Keith Schwartz’s Hanoi rule uses that hierarchy directly. Begin counting from 0. Each time the binary count flips only the last bit (0→1), move disk 0 one peg to the right, looping back to the first peg if needed. When the count rolls over to the “twos place,” meaning the last two bits flip, move disk 1 to the only legal peg available—because disk 0 blocks one peg and the rules forbid placing a larger disk on top of a smaller one. The same logic scales: rollovers to the fours place move disk 2, rollovers to the eights place move disk 3, and so on. The surprising part isn’t just that the moves work; it’s that the sequence is automatically optimal.
That optimality comes from a recursive perspective on the puzzle. To move disk k, all smaller disks must be cleared off it, disk k moves exactly once to the target peg, and then the smaller disks must be moved back onto it. Every disk follows the same strategy: “everyone above me, get off; I move; everyone pile back on.” This structure matches binary counting’s self-similarity: counting up to a power of two repeats the same subpattern, then performs a rollover that corresponds to the single “move the big disk” moment. In the smallest cases, the match is explicit—two-disk Hanoi (move 0, move 1, move 0) mirrors the bit pattern changes in counting up to 3. At larger scales, the recursive decomposition of Hanoi aligns with the recursive decomposition of binary.
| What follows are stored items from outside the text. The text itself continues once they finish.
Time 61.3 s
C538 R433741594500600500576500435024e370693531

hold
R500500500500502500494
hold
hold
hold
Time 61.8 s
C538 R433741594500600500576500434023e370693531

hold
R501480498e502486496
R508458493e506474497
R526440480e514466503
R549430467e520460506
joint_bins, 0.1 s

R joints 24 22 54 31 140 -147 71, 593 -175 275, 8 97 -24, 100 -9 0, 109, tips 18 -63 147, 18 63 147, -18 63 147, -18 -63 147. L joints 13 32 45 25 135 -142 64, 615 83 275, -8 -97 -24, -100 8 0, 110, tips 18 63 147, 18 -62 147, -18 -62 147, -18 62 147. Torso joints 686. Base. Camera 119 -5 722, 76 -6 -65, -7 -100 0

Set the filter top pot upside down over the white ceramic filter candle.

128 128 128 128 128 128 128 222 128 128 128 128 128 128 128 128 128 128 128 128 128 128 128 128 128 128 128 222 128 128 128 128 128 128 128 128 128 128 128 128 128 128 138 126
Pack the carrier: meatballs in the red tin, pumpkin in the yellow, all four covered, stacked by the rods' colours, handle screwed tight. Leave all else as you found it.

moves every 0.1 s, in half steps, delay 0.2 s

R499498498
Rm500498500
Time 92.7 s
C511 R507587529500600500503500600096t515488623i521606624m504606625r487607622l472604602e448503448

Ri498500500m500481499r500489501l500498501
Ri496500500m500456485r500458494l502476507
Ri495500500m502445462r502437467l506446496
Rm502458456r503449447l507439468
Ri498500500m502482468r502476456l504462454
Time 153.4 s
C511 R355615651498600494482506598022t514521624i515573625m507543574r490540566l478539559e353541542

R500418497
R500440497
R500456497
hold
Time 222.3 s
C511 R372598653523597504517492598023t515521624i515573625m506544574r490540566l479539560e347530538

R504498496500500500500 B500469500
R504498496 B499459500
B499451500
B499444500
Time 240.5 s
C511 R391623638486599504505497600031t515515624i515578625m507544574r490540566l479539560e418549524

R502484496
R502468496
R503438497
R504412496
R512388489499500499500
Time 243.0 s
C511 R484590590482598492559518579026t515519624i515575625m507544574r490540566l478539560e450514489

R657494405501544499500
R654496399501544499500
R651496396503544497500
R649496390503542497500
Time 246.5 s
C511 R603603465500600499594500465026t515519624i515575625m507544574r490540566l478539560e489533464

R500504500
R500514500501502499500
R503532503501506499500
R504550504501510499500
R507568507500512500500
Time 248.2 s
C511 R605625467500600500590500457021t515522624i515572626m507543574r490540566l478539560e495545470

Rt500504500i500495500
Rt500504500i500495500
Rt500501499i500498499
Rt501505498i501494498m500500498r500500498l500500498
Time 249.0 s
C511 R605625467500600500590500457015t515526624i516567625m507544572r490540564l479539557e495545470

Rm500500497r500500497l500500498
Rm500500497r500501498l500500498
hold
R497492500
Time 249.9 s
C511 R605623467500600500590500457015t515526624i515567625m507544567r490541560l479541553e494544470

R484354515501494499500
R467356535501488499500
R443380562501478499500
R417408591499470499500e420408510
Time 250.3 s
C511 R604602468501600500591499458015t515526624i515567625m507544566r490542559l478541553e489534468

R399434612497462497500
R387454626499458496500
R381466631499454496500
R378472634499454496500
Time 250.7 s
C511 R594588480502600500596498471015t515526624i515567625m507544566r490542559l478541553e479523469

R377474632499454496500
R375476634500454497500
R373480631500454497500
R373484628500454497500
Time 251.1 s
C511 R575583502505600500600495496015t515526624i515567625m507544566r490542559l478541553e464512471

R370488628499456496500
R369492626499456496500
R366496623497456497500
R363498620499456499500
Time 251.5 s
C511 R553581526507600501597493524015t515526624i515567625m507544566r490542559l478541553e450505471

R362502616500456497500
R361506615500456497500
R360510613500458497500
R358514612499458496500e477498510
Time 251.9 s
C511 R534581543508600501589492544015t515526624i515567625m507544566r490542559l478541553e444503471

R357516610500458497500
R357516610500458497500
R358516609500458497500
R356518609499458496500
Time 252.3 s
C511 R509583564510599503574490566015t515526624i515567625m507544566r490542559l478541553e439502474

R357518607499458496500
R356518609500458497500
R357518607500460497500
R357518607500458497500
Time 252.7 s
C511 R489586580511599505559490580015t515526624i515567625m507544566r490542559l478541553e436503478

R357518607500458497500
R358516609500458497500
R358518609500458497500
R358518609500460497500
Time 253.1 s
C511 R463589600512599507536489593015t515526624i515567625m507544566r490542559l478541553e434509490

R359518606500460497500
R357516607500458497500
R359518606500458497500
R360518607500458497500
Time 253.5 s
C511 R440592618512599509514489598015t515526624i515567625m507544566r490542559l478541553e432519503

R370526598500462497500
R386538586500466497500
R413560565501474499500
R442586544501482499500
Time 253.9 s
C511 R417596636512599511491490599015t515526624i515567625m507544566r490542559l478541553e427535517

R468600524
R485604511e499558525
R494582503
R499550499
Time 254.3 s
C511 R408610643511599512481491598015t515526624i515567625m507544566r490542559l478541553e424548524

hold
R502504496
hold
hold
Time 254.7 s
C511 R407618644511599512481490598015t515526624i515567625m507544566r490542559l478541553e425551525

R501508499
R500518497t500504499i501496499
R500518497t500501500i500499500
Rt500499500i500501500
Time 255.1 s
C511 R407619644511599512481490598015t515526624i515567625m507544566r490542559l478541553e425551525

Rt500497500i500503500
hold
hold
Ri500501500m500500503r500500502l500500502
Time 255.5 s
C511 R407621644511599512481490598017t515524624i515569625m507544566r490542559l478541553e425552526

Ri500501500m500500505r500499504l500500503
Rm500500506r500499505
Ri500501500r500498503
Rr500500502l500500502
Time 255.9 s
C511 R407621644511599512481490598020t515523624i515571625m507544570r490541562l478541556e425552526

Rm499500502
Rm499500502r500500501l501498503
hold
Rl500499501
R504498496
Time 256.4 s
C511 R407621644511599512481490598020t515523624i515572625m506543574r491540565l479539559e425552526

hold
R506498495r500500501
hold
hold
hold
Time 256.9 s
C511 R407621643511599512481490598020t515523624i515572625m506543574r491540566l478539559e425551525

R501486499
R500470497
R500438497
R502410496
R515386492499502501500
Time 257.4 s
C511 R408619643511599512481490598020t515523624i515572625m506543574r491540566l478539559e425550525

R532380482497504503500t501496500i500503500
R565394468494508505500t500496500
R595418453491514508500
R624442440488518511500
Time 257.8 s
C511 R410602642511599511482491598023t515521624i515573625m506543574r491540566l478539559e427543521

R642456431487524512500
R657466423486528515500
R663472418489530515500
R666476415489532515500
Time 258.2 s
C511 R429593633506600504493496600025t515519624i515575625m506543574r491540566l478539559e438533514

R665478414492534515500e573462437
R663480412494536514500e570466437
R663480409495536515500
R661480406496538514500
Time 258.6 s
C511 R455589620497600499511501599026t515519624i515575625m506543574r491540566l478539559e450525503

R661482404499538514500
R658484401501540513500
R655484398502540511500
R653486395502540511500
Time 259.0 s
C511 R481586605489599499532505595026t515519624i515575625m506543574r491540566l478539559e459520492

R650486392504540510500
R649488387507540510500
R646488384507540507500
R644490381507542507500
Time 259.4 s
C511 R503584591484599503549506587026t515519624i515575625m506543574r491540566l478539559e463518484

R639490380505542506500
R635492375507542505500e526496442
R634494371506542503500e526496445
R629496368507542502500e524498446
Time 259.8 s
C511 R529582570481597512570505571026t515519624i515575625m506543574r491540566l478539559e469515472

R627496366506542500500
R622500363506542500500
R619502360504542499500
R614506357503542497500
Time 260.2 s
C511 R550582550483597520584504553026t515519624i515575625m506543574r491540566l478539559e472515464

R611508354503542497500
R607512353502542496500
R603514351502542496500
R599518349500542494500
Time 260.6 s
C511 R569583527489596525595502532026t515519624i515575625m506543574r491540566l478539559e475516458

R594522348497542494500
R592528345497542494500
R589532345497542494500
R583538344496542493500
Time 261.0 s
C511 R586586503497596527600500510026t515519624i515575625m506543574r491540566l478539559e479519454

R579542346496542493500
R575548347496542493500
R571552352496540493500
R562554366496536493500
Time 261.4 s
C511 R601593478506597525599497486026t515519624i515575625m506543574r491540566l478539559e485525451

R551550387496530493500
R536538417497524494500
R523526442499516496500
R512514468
The result is a clean conceptual bridge: binary’s bit flips can be viewed as a reverse-engineering of the recursive Hanoi algorithm. And the payoff is promised to go further—this same fractal, self-similar logic is set up to connect to generating a curve that fills Sierpinski’s triangle in the next installment.
Cornell Notes
Binary counting provides a direct, rule-based way to execute the Towers of Hanoi moves. Each disk corresponds to a level of binary significance: disk 0 moves whenever only the last bit flips; disk 1 moves when the last two bits flip during a rollover; disk 2 moves on rollovers affecting the last three bits, and so on. The legality of each move comes from constraints—smaller disks block some pegs and forbid placing larger disks on top of them—so the “forced” destination is determined automatically. The efficiency is explained by recursion: moving disk k requires clearing disks 0..k−1, moving disk k once, then restoring disks 0..k−1. Binary’s self-similar rollover pattern mirrors that exact subproblem-then-single-move-then-subproblem structure.
How does a binary rollover determine which Hanoi disk moves?
Why is the move always legal, even though the rule seems to “jump” disks at rollovers?
What makes the binary method optimal rather than just correct?
How does the “self-similarity” of binary counting match the recursion of Hanoi?
Can the smallest example show the correspondence concretely?
Review Questions
- When counting in binary, what specific condition tells you to move disk 1 rather than disk 0?
- Explain the recursive strategy for moving disk k in Towers of Hanoi and relate each stage to a corresponding part of the binary counting pattern.
- Why does the “forced destination” rule (only one legal peg) matter for the correctness of the binary-to-Hanoi mapping?
Key Points
- 1
Binary counting can be translated into Towers of Hanoi moves by using which trailing bits flip at each increment.
- 2
Flipping only the last bit moves disk 0 one peg to the right, with wraparound from the last peg to the first.
- 3
A rollover that flips the last two bits moves disk 1, and the destination is forced by the current positions of smaller disks.
- 4
The method scales: rollovers affecting larger trailing-bit blocks correspond to moving higher-numbered disks.
- 5
Optimality follows from recursion: moving disk k requires clearing disks 0..k−1, moving disk k once, then restoring disks 0..k−1—steps that any solution must include.
- 6
Binary counting and Hanoi share the same self-similar structure: subproblem, single “big move,” subproblem at every scale.